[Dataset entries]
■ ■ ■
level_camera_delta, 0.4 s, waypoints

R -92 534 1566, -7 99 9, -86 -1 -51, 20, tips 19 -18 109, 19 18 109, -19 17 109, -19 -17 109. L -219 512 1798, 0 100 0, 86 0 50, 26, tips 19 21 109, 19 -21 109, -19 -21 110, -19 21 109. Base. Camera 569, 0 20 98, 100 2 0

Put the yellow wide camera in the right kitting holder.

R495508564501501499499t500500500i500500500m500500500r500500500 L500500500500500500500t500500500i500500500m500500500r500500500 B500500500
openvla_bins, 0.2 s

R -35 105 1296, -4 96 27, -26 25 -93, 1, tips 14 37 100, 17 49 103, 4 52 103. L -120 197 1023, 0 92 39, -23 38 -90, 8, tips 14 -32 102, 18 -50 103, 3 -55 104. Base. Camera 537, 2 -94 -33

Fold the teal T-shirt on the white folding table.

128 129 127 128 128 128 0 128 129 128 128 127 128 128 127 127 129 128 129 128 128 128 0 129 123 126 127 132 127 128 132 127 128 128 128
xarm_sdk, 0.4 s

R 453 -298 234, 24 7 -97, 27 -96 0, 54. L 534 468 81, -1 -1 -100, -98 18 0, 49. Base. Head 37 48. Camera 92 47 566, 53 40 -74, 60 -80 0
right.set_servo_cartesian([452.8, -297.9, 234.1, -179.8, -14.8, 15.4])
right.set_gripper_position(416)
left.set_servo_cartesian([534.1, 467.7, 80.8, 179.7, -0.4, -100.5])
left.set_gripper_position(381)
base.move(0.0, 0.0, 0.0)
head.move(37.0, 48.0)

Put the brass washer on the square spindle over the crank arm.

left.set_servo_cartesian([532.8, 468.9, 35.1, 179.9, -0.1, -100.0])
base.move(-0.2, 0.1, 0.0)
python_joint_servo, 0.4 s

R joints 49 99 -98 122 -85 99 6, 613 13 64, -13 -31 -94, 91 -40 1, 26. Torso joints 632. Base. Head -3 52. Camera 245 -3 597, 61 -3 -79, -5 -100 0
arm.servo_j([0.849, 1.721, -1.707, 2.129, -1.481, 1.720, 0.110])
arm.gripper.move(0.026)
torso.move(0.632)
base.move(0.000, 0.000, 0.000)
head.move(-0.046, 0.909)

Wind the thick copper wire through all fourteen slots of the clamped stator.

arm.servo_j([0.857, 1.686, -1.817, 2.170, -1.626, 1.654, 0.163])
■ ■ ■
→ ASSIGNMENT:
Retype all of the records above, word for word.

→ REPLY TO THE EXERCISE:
level_camera_delta, 0.4 s, waypoints

R -92 534 1566, -7 99 9, -86 -1 -51, 20, tips 19 -18 109, 19 18 109, -19 17 109, -19 -17 109. L -219 512 1798, 0 100 0, 86 0 50, 26, tips 19 21 109, 19 -21 109, -19 -21 110, -19 21 109. Base. Camera 569, 0 20 98, 100 2 0

Put the yellow wide camera in the right kitting holder.

R495508564501501499499t500500500i500500500m500500500r500500500 L500500500500500500500t500500500i500500500m500500500r500500500 B500500500
openvla_bins, 0.2 s

R -35 105 1296, -4 96 27, -26 25 -93, 1, tips 14 37 100, 17 49 103, 4 52 103. L -120 197 1023, 0 92 39, -23 38 -90, 8, tips 14 -32 102, 18 -50 103, 3 -55 104. Base. Camera 537, 2 -94 -33

Fold the teal T-shirt on the white folding table.

128 129 127 128 128 128 0 128 129 128 128 127 128 128 127 127 129 128 129 128 128 128 0 129 123 126 127 132 127 128 132 127 128 128 128
xarm_sdk, 0.4 s

R 453 -298 234, 24 7 -97, 27 -96 0, 54. L 534 468 81, -1 -1 -100, -98 18 0, 49. Base. Head 37 48. Camera 92 47 566, 53 40 -74, 60 -80 0
right.set_servo_cartesian([452.8, -297.9, 234.1, -179.8, -14.8, 15.4])
right.set_gripper_position(416)
left.set_servo_cartesian([534.1, 467.7, 80.8, 179.7, -0.4, -100.5])
left.set_gripper_position(381)
base.move(0.0, 0.0, 0.0)
head.move(37.0, 48.0)

Put the brass washer on the square spindle over the crank arm.

left.set_servo_cartesian([532.8, 468.9, 35.1, 179.9, -0.1, -100.0])
base.move(-0.2, 0.1, 0.0)
python_joint_servo, 0.4 s

R joints 49 99 -98 122 -85 99 6, 613 13 64, -13 -31 -94, 91 -40 1, 26. Torso joints 632. Base. Head -3 52. Camera 245 -3 597, 61 -3 -79, -5 -100 0
arm.servo_j([0.849, 1.721, -1.707, 2.129, -1.481, 1.720, 0.110])
arm.gripper.move(0.026)
torso.move(0.632)
base.move(0.000, 0.000, 0.000)
head.move(-0.046, 0.909)

Wind the thick copper wire through all fourteen slots of the clamped stator.

arm.servo_j([0.857, 1.686, -1.817, 2.170, -1.626, 1.654, 0.163])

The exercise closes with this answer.